En los momentos previos se conjugan nerviosamente la algarabía con el temor. Los respetables cuidadosamente ocupan su lugar. Muchos de ellos, en forma casi ritual y a modo de cábala, se sientan en el mismo sitio.

En las gradas reina la talla. Esa expresión que lanzada a viva voz y en forma breve condensa ironicamente una situación. La carcajada del respetable es su mejor premio. Como  aquel domingo en que un grupo de jóvenes de pelo largo, sin camisa, de mirada irreverente y escupiendo por un colmillo,  hizo su entrada al estadio. De los cientos de rostros surgió una voz: “Llegó la delincuencia”. La risotada se mezcló con esa brisa marina que refrescó a la hinchada. O como la de aquel indignado hincha que espantado veía perder a Deportes Iquique, y ante un mal cobro del árbitro gritó a todo pulmón: “Te voy a tirar una tele en el hocico para que cobrí mejor”. Y qué decir del drama de Rubén Dundo, el 10 de Cobresal  cada vez que viene a jugar contra Iquique, tiene que acordarse de la deuda impaga: “Anda a pagar la ponchera aonde Julio Prieto”.  O del trago de agua que tomó el arquero Cossio, y que a propósito de su dopping  recibió la advertencia: “Revisa hueón, no vaya a ser café”.

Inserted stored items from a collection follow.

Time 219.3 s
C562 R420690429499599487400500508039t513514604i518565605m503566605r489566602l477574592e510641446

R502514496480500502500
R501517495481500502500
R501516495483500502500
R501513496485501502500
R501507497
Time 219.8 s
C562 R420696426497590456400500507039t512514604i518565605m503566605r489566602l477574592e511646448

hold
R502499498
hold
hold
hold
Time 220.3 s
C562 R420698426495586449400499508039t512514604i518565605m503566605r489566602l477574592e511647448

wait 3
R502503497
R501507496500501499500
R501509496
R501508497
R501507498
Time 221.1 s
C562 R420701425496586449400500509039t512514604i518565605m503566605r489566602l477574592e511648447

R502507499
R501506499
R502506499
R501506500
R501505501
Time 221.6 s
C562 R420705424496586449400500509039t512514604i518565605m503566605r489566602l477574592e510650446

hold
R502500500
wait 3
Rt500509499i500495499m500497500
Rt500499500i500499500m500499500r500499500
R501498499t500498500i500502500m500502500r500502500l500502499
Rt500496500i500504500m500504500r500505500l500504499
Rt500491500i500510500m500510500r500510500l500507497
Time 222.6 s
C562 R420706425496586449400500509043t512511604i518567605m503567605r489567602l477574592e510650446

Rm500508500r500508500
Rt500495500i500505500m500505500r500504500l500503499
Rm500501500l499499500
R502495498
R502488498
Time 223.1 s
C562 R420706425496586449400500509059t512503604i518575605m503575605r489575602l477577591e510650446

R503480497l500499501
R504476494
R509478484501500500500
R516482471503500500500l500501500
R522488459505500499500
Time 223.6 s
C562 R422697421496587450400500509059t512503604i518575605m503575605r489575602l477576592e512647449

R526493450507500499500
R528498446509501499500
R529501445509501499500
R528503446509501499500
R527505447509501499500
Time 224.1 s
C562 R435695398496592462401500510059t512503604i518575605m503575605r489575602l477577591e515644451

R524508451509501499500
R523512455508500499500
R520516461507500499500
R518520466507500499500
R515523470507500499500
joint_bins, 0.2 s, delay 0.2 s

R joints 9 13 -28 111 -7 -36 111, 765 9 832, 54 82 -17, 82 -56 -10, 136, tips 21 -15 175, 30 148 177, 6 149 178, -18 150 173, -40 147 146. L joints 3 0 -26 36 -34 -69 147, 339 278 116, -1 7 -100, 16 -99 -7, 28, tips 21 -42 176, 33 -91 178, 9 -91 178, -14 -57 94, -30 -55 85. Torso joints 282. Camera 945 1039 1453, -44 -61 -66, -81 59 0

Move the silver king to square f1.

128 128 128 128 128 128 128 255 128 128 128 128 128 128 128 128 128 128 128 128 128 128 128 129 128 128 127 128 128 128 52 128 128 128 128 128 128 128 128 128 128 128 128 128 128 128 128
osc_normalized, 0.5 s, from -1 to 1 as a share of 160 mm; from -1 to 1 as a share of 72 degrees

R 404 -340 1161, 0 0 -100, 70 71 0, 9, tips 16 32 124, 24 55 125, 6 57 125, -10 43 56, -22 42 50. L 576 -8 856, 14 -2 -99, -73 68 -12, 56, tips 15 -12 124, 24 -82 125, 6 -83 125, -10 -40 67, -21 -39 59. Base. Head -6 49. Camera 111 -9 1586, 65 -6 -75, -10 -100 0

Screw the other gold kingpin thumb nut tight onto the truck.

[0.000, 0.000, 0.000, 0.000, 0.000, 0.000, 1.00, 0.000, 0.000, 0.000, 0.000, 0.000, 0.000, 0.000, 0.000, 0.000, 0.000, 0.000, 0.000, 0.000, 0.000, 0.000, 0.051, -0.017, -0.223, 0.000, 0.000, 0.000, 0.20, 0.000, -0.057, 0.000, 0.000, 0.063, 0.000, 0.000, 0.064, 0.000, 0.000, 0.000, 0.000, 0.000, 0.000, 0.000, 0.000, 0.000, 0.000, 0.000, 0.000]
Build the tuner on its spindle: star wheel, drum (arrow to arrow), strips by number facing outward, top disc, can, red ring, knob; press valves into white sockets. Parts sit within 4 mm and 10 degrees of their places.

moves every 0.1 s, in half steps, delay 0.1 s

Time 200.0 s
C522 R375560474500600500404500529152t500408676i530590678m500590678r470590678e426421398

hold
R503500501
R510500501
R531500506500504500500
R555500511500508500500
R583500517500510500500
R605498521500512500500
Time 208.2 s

En la galería está la vida de los deshinibidos que ven en el  fútbol o en el box -ambos  casos similares- el espacio para el grito franco e ingenioso. Allí se sufre como en ninguna otra parte. Se hacen los cambios que al DT no se le ocurre.  Se increpa al que no corre, y  a veces,  en forma inmisericorde,  se putea a quien no es del agrado del respetable. Cuando se anuncia el borderó, la risa y la desconfianza estallan como  flores en el desierto. Se hace callar a la Zunilda y  bailar a Pelluco. Ahí se toca el cielo o   el infierno. Sobre esas gradas se saborea el helado o la gaseosa, y clandestinamente se bebe la cerveza y el vino en caja. Ul hijo ve como el padre pronuncia  adjetivos que jamás dice cuando lo va a dejar al colegio. Allí la vida se desnuda.

Los galuchentos después del partido ya no son los mismos. Independientemente del resultado sienten que llevan consigo un peso menos.